Karimun – Bupati Aunur Rafiq menyampaikan kondisi umum ketenagakerjaan Kabupaten Karimun, Provinsi Kepri kepada Menaker Ida Fauziyah.

“Masih terbatasnya skill tenaga kerja lokal sehingga perlu peningkatan kompetensi melalui pelatihan-pelatihan. Tingginya angka kerja tidak diimbangi dengan peningkatan kesempatan kerja,” ujarnya.

Hal itu dikatakannya pada saat presmian Balai Latihan Kerja (BLK) Karimun di Sei Bati, Kecamatan Tebing, Kamis 11 Juli 2024.

Bupati Rafiq menyebutkan, jumlah angka kerja di Kabupaten Karimun tahun 2023 sebanyak 126.421 jiwa, dan angka Tingkat Pengangguran Terbuka (TPT) 6,02 persen.

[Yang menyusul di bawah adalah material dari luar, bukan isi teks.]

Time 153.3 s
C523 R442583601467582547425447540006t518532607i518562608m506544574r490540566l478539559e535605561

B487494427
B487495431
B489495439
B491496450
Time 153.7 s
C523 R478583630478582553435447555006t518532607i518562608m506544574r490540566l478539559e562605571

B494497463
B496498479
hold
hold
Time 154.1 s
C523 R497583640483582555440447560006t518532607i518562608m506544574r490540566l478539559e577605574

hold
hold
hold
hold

“Angka TPT Kabupaten Karimun di bawah Nasional dan Provinsi Kepri,” ucapnya.

Lanjut Bupati Rafiq, jumlah perusahaan yang melapor sebanyak 431 dengan
total investasi baik Penanaman Modal Asing (PMA) dan Penanaman Modal Dalam Negeri (PMDN) sebesar Rp 14,4 triliun.

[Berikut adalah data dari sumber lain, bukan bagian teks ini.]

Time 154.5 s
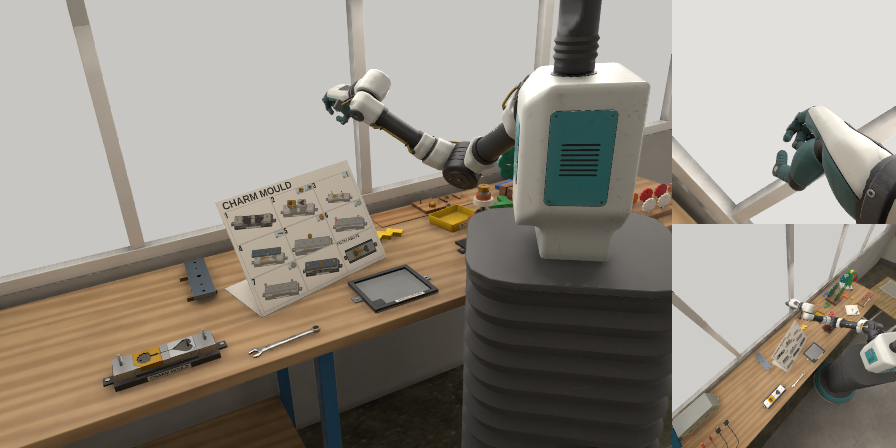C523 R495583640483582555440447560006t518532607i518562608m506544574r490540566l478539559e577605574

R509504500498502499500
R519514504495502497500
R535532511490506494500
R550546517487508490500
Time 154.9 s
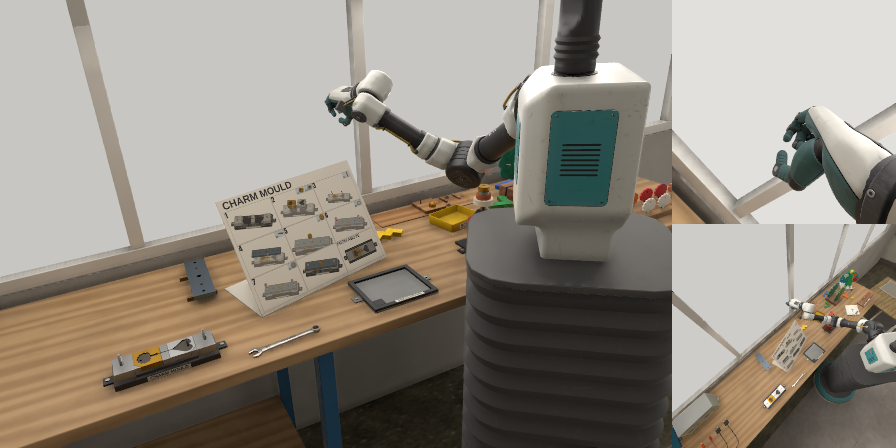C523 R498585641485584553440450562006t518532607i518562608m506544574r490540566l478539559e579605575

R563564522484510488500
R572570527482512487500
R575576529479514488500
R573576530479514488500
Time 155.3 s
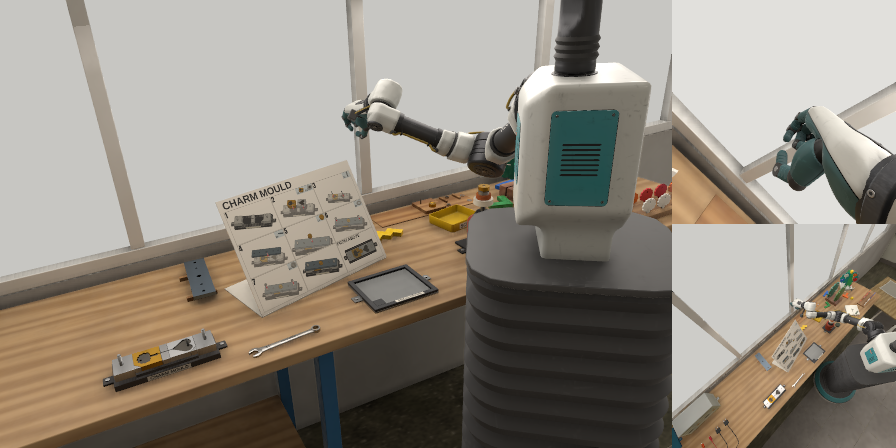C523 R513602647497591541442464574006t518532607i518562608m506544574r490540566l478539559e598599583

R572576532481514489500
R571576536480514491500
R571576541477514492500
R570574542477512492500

Baca: Resmikan Balai Latihan Kerja Karimun, ini Pinta Menteri Ketenagakerjaan

“Jumlah tenaga kerja 18.531 orang yang 84,23 persennya adalah tenaga kerja lokal, seperti jumlah pekerja di PT Saipem sebanyak 6.376 orang yang 73,25 persennya merupakan tenaga kerja lokal. Ahamdulillah kebijakan (Perbup) agar perusahaan yang masuk beriventasi di Karimun mempekerjakan tenaga kerja lokal sebesar 70 persen sudah dapat terpenuhi,” ungkapnya.

Bupati Rafiq sangat merasa senang dengan telah diresmikannya BLK Karimun. Ia beeharap dengan adanya workshop BLK tersebut dapat menjadi wadah baru bagi anak-anak Karimun dalam memperoleh lapangan pekerjaan yang lebih luas.

“Pembangunan BLK ini salah satu janji politik saya kepada masyarakat bahwa di Kabupaten Karimun pada saatnya ada BLK. Saya minta teman-teman di DPRD Karimun berkomitmen menganggarkan untuk pelatihan-pelatihannya,” katanya.

Menaker Ida Fauziyah berharap BLK Karimun yang diresmikannya dapat memberikan solusi untuk pencari kerja.

“Isu tenega kerja harus jadi prioritas, perlu adanya sinergitas yang baik antara pemerintah dan pengusaha. Tutup saja BLK ini kalau tidak mampu melahirkan tenaga kerja,” tegasnya.